A população em situação de rua no Brasil

Enviada em 22/09/2020

No filme “Viver sem Endereço”, Tahir e Hannah são dois moradores de rua da cidade de New York que se conhecem, se apaixonam e têm suas vidas rodeadas por desespero, perigo e incertezas, procurando se fortalecer um no outro para tentarem dar início a uma vida melhor. Sob esse aspecto, é possível afirmar que a obra transmite como é de fato a vida dos mendigos e que essa é, infelizmente, a realidade de muitas pessoas atualmente, não só no Brasil, mas no mundo todo.

Dessa forma, torna-se imprescindível a discussão acerca de tal tema, dado que revela o quão precária é a situação de uma parcela significativa da sociedade. Dito isso, vale ressaltar inicialmente, que um dos principais fatores responsáveis pela existência dessa deplorável situação é a desigualdade social, que acomete principalmente os negros. Sabe-se que na história da nação brasileira, eles foram muito explorados, visto que a escravidão durou cerca de 400 anos e, por esse motivo, eles são afetados até hoje.

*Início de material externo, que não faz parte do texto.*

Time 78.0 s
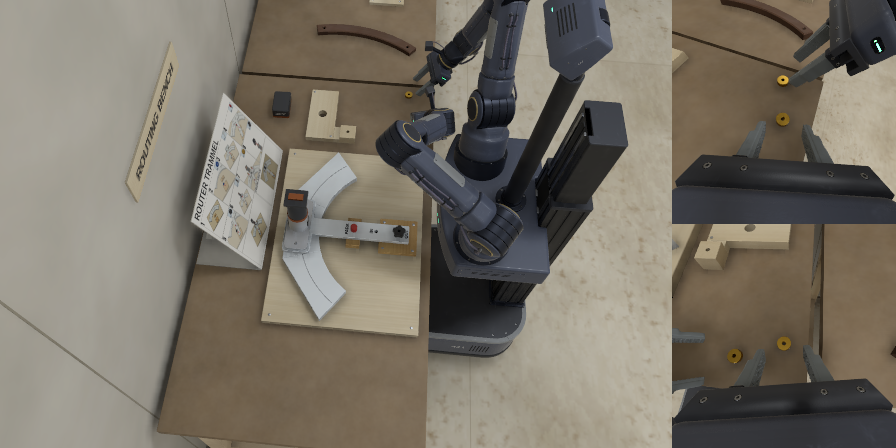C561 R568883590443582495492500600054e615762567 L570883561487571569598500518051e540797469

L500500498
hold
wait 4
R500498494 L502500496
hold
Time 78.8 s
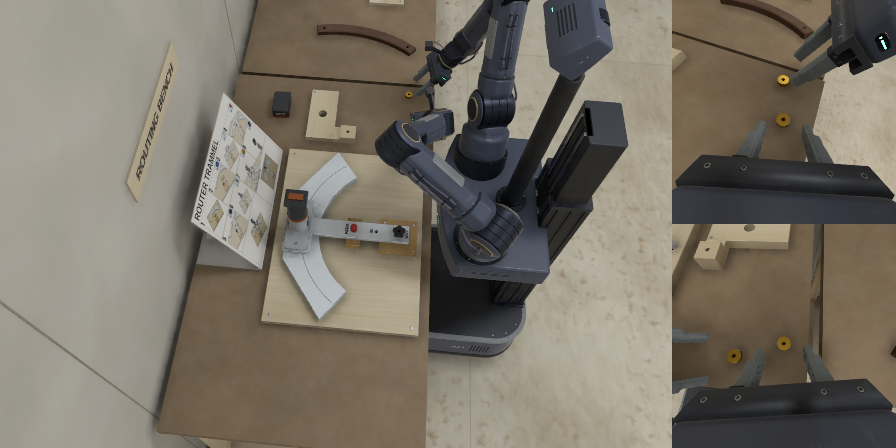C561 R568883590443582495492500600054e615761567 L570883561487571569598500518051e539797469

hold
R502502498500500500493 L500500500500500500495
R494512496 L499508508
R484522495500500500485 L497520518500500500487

Assim, estabelecendo-se uma relação com dados divulgados pelo site do Senado Federal, é possível perceber que mais de 60% das pessoas que se encontram em situação de rua apresentam tal coloração de pele, o que confirma a relevância desse fato.

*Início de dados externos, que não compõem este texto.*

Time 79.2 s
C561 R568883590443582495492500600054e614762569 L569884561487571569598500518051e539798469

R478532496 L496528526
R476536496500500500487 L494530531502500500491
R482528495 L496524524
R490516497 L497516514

Além disso, convém mencionar que a condição desses sem-teto é tão agravante porque a população e o governo, em grande maioria, não se comprometem em ajudá-los, fazendo-os esquecer até mesmo que fazem parte da nossa sociedade. Eles passam frio, fome e não têm acesso à saneamento básico e é devido a esses fatores que eles também são mais suscetíveis a contrair doenças, além de morrerem mais rápido por não terem acesso a remédios.

Por conseguinte, verifica-se a necessidade de uma intervenção imediata na vida dos moradores de rua, a fim de que estes tenham condições melhores e passem a viver e ser tratados como cidadãos de verdade. Para que isso aconteça, é necessário que o governo elabore projetos como o “Minha Casa Minha Vida” para o fornecimento de lares a essas pobres pessoas e organize “sopões” para que elas não passem fome. Ademais, ele deve, além de abrigo, oferecer emprego para que eles possam se sustentar e ser independentes, não dependendo do auxílio do governo.